Question

a car starting from rest attains a velocity of 60km/h in 1min.calculate :1)its average velocity 2)acceleration 3)distance travelled in first 1min

Answer 1

2. v=60km/h
60*5/18 =16.66m/s
u=0
t = 1*60=60s
v=u +at
16.66= 0+a*60
16.66/60=a
0.277m/s square
3 s= ut+at^2
s= 0*60+0.277*60^2
0+ 997.2
s= 997.2

Answer 2

Answer:

The average velocity is 8.33 m/s, the acceleration is 0.278 m/s² and the distance traveled in first 1 min is 999.6 m.

Explanation:

Given that,

Velocity v = 60 =16.66 m/s

Time t = 1 min = 60 sec

(I).
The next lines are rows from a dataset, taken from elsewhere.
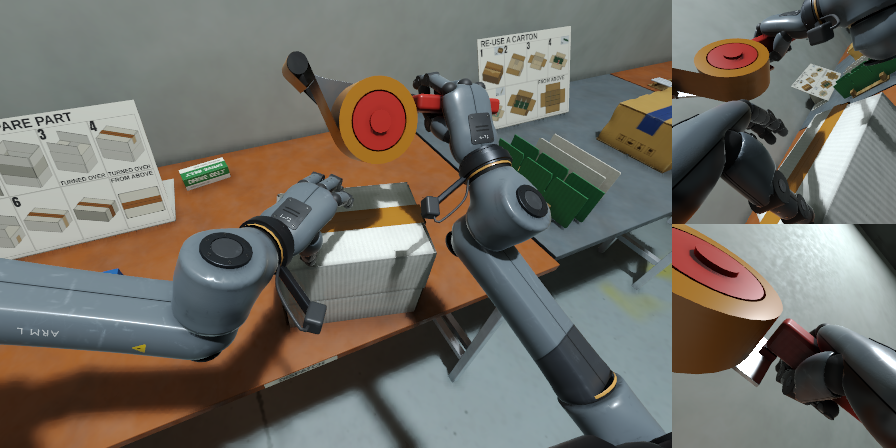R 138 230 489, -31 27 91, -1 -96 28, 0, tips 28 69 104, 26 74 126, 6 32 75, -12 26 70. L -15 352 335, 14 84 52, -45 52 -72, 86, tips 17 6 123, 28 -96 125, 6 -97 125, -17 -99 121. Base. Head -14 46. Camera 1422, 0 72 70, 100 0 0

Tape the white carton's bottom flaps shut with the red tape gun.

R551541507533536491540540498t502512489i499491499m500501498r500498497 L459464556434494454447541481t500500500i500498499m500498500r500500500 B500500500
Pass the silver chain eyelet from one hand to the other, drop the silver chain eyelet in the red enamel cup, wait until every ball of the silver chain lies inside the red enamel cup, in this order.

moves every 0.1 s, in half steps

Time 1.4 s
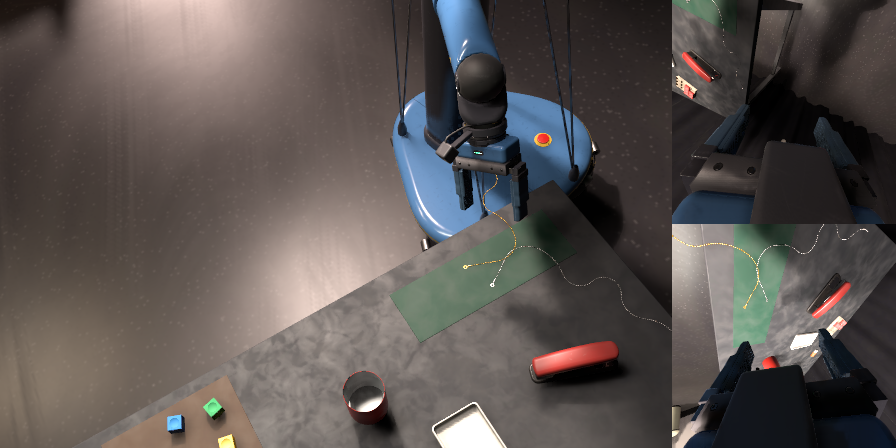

The average velocity is

$v_{av}=\dfrac{v_{i}+v_{f}}{2}$

$v_{av}=\dfrac{0+16.66}{2}$

$v_{av}=8.33\ m/s$

(2). The acceleration is

Using equation of motion

$v = u+at$

$a =\dfrac{v-u}{t}$

$a=\dfrac{16.66}{60}$

$a = 0.278\ m/s^2$

(3). The distance traveled in first 1 mint

Using the distance formula

$d = v\times t$

$d = 16.66\times60$

$d =999.6\ m$

Hence, The average velocity is 8.33 m/s, the acceleration is 0.278 m/s² and the distance traveled in first 1 min is 999.6 m.